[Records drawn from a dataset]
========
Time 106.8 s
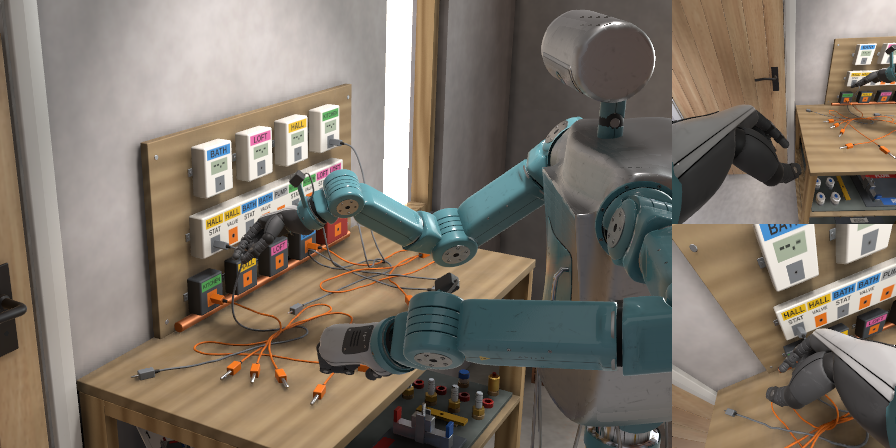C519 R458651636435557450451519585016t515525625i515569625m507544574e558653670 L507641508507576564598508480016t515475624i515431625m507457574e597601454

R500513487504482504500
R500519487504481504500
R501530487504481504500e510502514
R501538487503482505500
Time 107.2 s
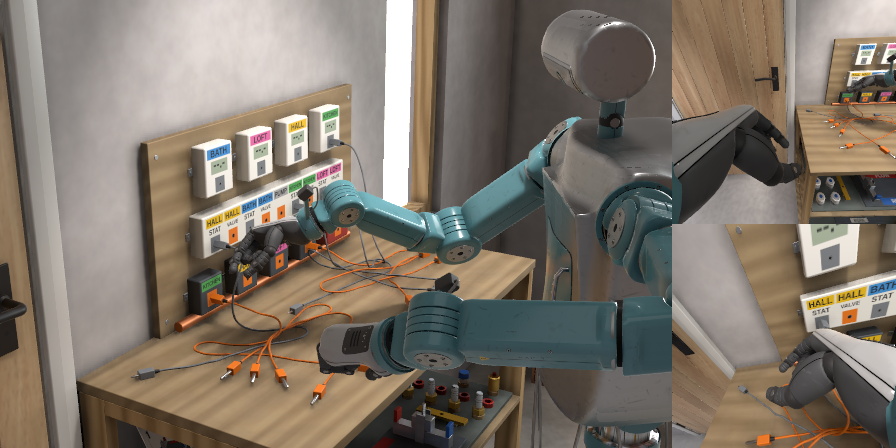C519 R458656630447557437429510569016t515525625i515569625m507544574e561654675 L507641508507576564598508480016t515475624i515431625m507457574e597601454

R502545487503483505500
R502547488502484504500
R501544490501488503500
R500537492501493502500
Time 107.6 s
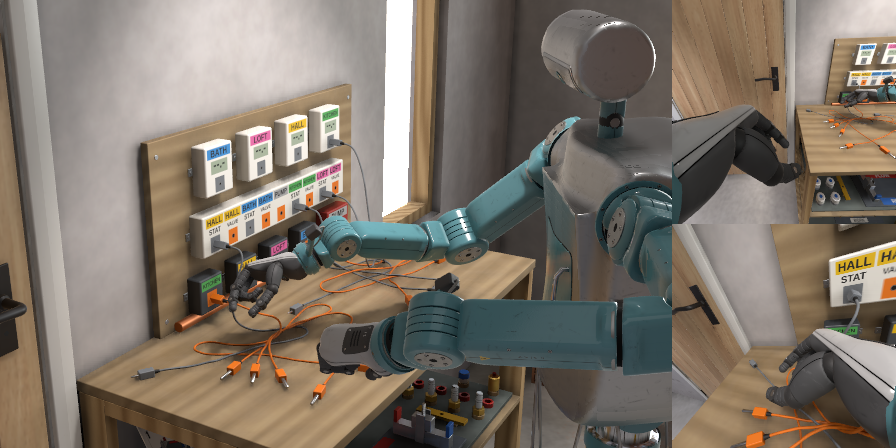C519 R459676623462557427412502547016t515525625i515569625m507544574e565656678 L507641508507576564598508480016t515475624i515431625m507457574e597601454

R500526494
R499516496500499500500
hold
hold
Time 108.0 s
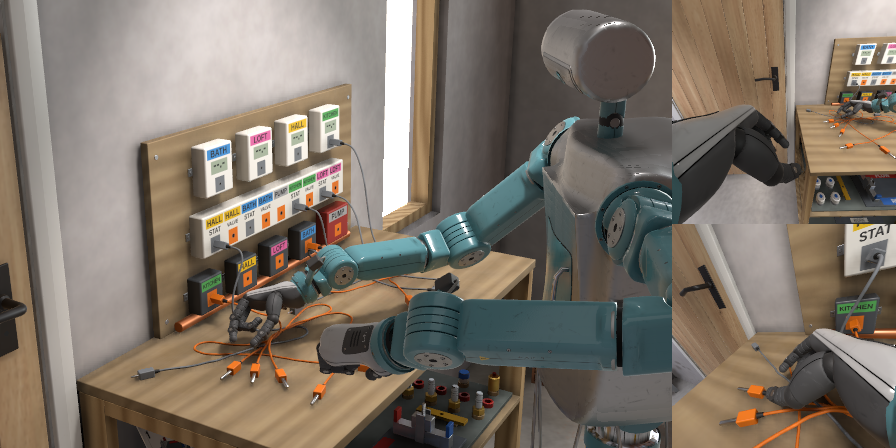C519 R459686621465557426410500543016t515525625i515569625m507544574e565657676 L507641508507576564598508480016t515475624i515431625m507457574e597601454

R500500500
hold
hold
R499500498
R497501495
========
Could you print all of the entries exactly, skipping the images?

Time 106.8 s
C519 R458651636435557450451519585016t515525625i515569625m507544574e558653670 L507641508507576564598508480016t515475624i515431625m507457574e597601454

R500513487504482504500
R500519487504481504500
R501530487504481504500e510502514
R501538487503482505500
Time 107.2 s
C519 R458656630447557437429510569016t515525625i515569625m507544574e561654675 L507641508507576564598508480016t515475624i515431625m507457574e597601454

R502545487503483505500
R502547488502484504500
R501544490501488503500
R500537492501493502500
Time 107.6 s
C519 R459676623462557427412502547016t515525625i515569625m507544574e565656678 L507641508507576564598508480016t515475624i515431625m507457574e597601454

R500526494
R499516496500499500500
hold
hold
Time 108.0 s
C519 R459686621465557426410500543016t515525625i515569625m507544574e565657676 L507641508507576564598508480016t515475624i515431625m507457574e597601454

R500500500
hold
hold
R499500498
R497501495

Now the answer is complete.